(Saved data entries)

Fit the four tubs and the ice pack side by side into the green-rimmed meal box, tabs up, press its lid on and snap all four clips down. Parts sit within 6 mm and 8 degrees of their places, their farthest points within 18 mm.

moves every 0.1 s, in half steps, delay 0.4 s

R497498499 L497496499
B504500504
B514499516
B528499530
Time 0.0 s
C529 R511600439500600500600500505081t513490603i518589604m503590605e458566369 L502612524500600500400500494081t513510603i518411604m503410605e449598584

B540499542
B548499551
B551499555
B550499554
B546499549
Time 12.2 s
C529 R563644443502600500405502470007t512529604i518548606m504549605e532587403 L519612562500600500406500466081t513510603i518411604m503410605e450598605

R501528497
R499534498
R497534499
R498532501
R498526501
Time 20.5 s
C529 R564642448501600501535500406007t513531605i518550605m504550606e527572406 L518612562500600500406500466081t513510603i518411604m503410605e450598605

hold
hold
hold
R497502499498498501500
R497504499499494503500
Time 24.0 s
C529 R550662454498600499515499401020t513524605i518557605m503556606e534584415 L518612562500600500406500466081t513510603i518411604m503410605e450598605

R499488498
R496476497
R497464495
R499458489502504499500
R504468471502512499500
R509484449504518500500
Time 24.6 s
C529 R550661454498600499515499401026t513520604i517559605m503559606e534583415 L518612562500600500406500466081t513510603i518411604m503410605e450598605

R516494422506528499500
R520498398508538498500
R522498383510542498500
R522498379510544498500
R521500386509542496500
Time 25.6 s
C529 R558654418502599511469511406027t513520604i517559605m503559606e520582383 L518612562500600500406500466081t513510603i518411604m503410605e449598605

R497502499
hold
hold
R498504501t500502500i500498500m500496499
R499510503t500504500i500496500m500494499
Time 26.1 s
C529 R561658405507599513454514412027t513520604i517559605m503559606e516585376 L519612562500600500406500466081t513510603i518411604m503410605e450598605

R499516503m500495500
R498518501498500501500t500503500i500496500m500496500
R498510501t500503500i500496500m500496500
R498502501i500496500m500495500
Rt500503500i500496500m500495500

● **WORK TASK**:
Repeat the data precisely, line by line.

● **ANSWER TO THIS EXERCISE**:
Fit the four tubs and the ice pack side by side into the green-rimmed meal box, tabs up, press its lid on and snap all four clips down. Parts sit within 6 mm and 8 degrees of their places, their farthest points within 18 mm.

moves every 0.1 s, in half steps, delay 0.4 s

R497498499 L497496499
B504500504
B514499516
B528499530
Time 0.0 s
C529 R511600439500600500600500505081t513490603i518589604m503590605e458566369 L502612524500600500400500494081t513510603i518411604m503410605e449598584

B540499542
B548499551
B551499555
B550499554
B546499549
Time 12.2 s
C529 R563644443502600500405502470007t512529604i518548606m504549605e532587403 L519612562500600500406500466081t513510603i518411604m503410605e450598605

R501528497
R499534498
R497534499
R498532501
R498526501
Time 20.5 s
C529 R564642448501600501535500406007t513531605i518550605m504550606e527572406 L518612562500600500406500466081t513510603i518411604m503410605e450598605

hold
hold
hold
R497502499498498501500
R497504499499494503500
Time 24.0 s
C529 R550662454498600499515499401020t513524605i518557605m503556606e534584415 L518612562500600500406500466081t513510603i518411604m503410605e450598605

R499488498
R496476497
R497464495
R499458489502504499500
R504468471502512499500
R509484449504518500500
Time 24.6 s
C529 R550661454498600499515499401026t513520604i517559605m503559606e534583415 L518612562500600500406500466081t513510603i518411604m503410605e450598605

R516494422506528499500
R520498398508538498500
R522498383510542498500
R522498379510544498500
R521500386509542496500
Time 25.6 s
C529 R558654418502599511469511406027t513520604i517559605m503559606e520582383 L518612562500600500406500466081t513510603i518411604m503410605e449598605

R497502499
hold
hold
R498504501t500502500i500498500m500496499
R499510503t500504500i500496500m500494499
Time 26.1 s
C529 R561658405507599513454514412027t513520604i517559605m503559606e516585376 L519612562500600500406500466081t513510603i518411604m503410605e450598605

R499516503m500495500
R498518501498500501500t500503500i500496500m500496500
R498510501t500503500i500496500m500496500
R498502501i500496500m500495500
Rt500503500i500496500m500495500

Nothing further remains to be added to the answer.